Re: Performance problems testing with Spamassassin 3.1.0 - Mailing list pgsql-performance

From John A Meinel
Subject Re: Performance problems testing with Spamassassin 3.1.0
Date
Msg-id 42F26E2C.8010607@arbash-meinel.com
Whole thread Raw
In response to Re: Performance problems testing with Spamassassin 3.1.0  (Matthew Schumacher <matt.s@aptalaska.net>)
Responses Re: Performance problems testing with Spamassassin 3.1.0
List pgsql-performance
Matthew Schumacher wrote:
> Matthew Schumacher wrote:
>
>>Tom Lane wrote:
>>
>>
>>
>>>I don't really see why you think that this path is going to lead to
>>>better performance than where you were before.  Manipulation of the
>>>temp table is never going to be free, and IN (sub-select) is always
>>>inherently not fast, and NOT IN (sub-select) is always inherently
>>>awful.  Throwing a pile of simple queries at the problem is not
>>>necessarily the wrong way ... especially when you are doing it in
>>>plpgsql, because you've already eliminated the overhead of network
>>>round trips and repeated planning of the queries.
>>>
>>>            regards, tom lane
>>
>>
>>The reason why I think this may be faster is because I would avoid
>>running an update on data that needs to be inserted which saves
>>searching though the table for a matching token.
>>
>>Perhaps I should do the insert first, then drop those tokens from the
>>temp table, then do my updates in a loop.
>>
>>I'll have to do some benchmarking...
>>
>>schu
>
>
> Tom, I think your right, whenever I do a NOT IN it does a full table
> scan against bayes_token and since that table is going to get very big
> doing the simple query in a loop that uses an index seems a bit faster.
>
> John, thanks for your help, it was worth a try, but it looks like the
> looping is just faster.
>
> Here is what I have so far in case anyone else has ideas before I
> abandon it:

Surely this isn't what you have. You have *no* loop here, and you have
stuff like:
  AND
    (bayes_token_tmp) NOT IN (SELECT token FROM bayes_token);

I'm guessing this isn't your last version of the function.

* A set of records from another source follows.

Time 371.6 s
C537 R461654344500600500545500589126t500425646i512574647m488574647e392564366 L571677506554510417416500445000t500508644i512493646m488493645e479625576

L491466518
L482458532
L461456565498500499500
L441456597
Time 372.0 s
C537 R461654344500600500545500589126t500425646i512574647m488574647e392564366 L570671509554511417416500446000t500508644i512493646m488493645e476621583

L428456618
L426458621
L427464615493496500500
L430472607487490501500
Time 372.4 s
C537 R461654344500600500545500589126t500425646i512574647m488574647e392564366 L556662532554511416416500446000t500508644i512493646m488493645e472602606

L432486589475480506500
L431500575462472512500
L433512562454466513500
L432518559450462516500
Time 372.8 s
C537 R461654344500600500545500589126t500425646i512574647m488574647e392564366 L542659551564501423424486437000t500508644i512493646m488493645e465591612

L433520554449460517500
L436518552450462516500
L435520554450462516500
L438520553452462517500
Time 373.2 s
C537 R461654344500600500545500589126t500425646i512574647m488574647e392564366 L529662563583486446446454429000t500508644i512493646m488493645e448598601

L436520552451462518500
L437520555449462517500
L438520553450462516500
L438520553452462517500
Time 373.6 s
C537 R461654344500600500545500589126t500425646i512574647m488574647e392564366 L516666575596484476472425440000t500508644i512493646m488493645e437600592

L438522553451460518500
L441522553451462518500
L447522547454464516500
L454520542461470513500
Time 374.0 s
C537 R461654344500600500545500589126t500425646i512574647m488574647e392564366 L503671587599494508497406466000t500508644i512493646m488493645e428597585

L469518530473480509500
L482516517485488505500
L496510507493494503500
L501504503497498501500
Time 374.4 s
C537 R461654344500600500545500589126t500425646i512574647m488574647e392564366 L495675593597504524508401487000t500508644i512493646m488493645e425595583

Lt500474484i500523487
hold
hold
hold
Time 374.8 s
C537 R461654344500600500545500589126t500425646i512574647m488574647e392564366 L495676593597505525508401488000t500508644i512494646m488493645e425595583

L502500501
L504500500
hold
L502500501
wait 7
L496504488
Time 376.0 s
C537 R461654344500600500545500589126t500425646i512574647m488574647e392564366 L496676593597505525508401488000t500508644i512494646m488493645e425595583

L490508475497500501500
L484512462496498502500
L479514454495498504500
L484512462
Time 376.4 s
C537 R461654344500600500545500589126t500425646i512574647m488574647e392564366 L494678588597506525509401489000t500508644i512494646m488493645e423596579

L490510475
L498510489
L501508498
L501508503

As far as putting the CREATE TEMP TABLE inside the function, I think the
problem is that the first time it runs, it compiles the function, and
when it gets to the UPDATE/INSERT with the temporary table name, at
compile time it hard-codes that table id.

I tried getting around it by using "EXECUTE" which worked, but it made
the function horribly slow. So I don't recommend it.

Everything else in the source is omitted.